For Hamiltonian systems with one and a half degrees of freedom, V. I. Arnold posed the following question: what is the difference in frequencies on Kolmogorov tori adjacent to a stochastic layer? Treschev solved this problem in an analytic and a non-analytic formulation. In particular, he proved that in analytic systems this difference is of the order of $\varepsilon$. Despite the apparent simplicity of the answer, this result requires the use of the separatrix mapping technique and theorems on averaging up to exponentially small terms.

Treschev showed that in the potential interaction of a finite-dimensional Hamiltonian system with a linear infinite-dimensional system effective dissipation arises, as a rule, which leads to simple final dynamics.

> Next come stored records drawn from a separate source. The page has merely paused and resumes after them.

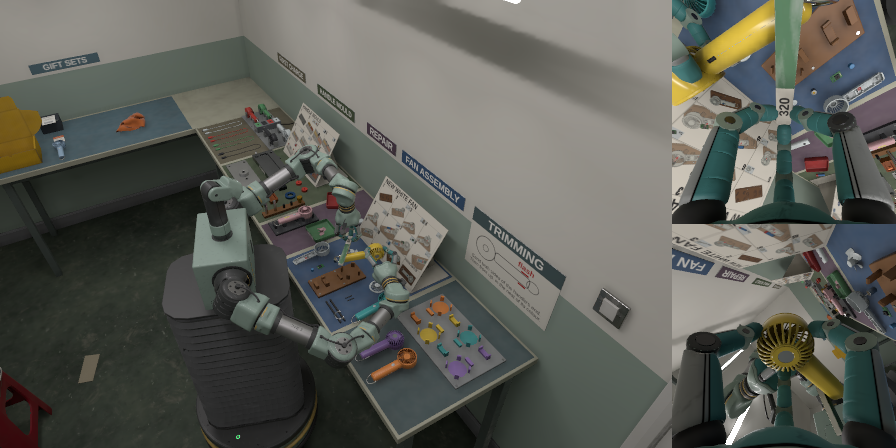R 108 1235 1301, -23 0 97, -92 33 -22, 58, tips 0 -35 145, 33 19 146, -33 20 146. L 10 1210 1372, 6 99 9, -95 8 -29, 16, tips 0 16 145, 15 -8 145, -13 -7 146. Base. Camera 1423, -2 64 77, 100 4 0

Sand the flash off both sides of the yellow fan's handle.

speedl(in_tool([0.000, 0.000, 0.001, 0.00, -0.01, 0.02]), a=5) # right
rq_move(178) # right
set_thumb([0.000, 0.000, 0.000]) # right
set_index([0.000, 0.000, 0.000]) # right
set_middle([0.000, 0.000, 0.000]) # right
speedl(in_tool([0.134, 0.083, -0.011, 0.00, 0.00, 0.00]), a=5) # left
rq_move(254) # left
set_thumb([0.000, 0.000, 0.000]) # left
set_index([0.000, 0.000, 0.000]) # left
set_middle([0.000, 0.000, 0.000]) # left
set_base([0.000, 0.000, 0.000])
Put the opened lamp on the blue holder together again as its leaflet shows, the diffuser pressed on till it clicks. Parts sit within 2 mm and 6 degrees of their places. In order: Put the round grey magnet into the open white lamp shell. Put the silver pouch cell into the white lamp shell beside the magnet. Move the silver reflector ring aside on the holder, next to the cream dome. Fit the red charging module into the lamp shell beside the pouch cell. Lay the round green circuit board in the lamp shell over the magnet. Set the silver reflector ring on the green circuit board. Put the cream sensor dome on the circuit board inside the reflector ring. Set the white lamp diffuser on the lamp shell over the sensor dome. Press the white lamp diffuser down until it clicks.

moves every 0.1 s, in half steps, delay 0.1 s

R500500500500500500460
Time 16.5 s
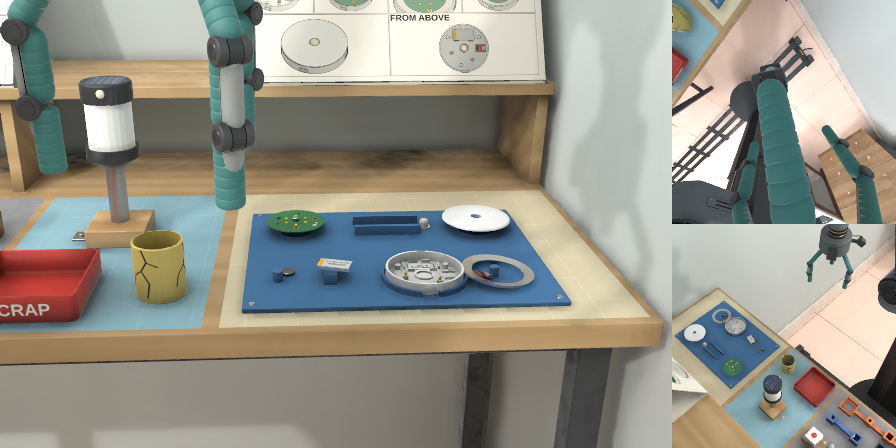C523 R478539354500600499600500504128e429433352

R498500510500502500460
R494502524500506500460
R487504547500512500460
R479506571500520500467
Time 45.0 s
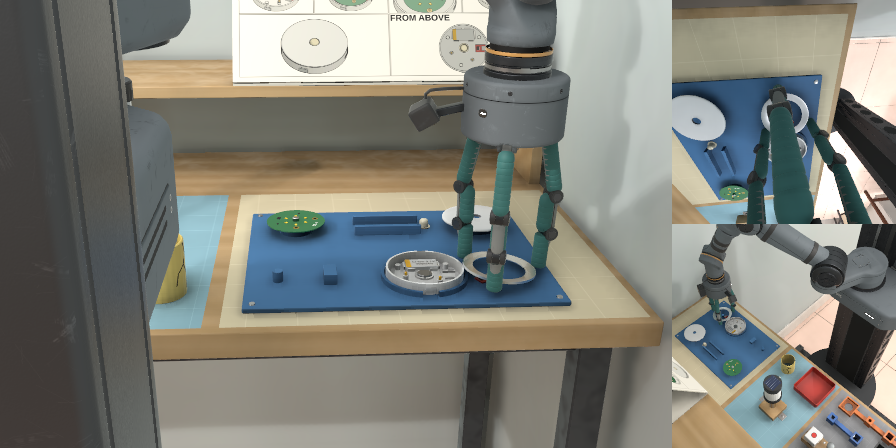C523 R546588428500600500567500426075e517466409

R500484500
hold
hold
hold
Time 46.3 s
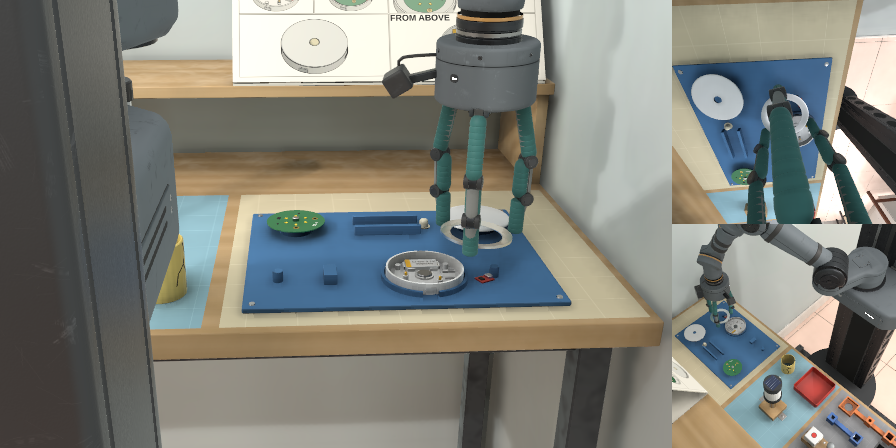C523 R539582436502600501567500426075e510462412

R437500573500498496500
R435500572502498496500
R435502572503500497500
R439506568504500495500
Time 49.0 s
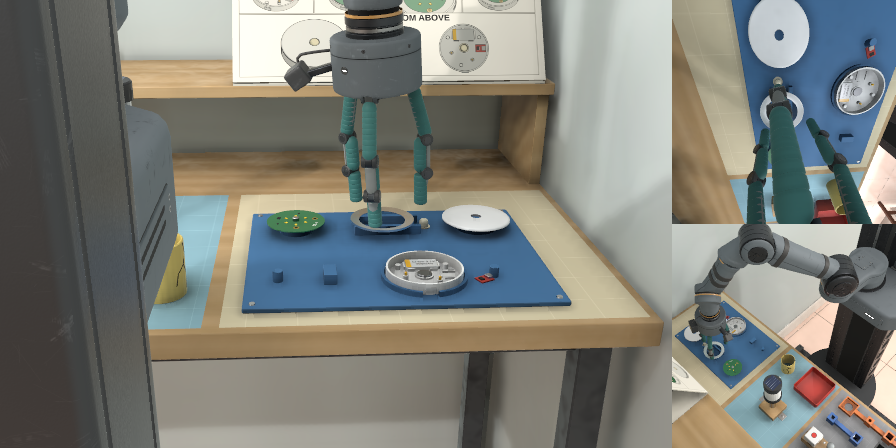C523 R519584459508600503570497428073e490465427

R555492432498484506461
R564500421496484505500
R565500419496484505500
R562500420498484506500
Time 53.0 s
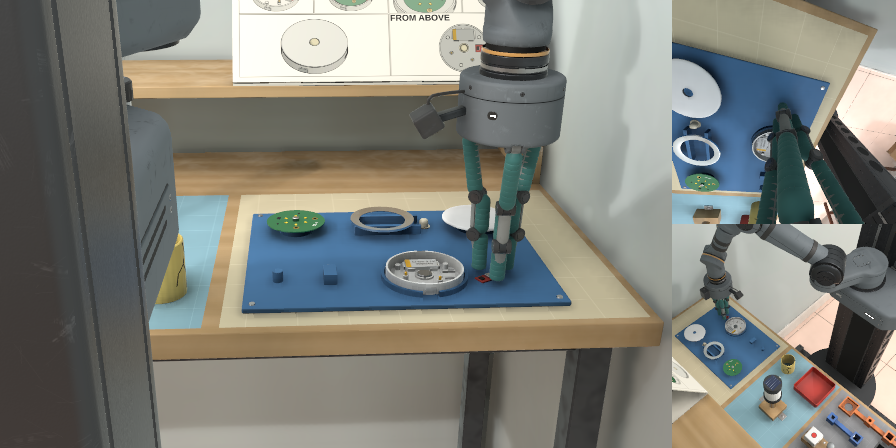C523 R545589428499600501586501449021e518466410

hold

He proposed a generalization of Kolmogorov–Sinai entropy to quantum systems [18], [19], [1]. The classical Kolmogorov–Sinai entropy is defined for an endomorphism of a measure space $(M,\mu)$. Treschev posed and solved the problem of the construction of entropy for general unitary operators in the Hilbert space $L^2(M,\mu)$. For the Koopman operator corresponding to an endomorphism of a measure space, this entropy coincides with Kolmogorov–Sinai entropy. The construction is based on the new concept of the $\mu$-norm of an operator in the space $L^2(M,\mu)$.

In joint works with Kozlov [3]–[5] Treschev found all integrable systems in the class of (classical or quantum) Hamiltonian systems with toric position space and potential in the form of a trigonometric polynomial, and obtained generalizations to the case of systems with exponential interaction (generalized Toda chains). He also developed non-equilibrium statistical mechanics within the framework of Gibbs’s ensemble theory.

Jointly with S. V. Bolotin, Treschev developed a general theory of the anti-integrable limit [2], which he applied successfully in the study of Arnold diffusion.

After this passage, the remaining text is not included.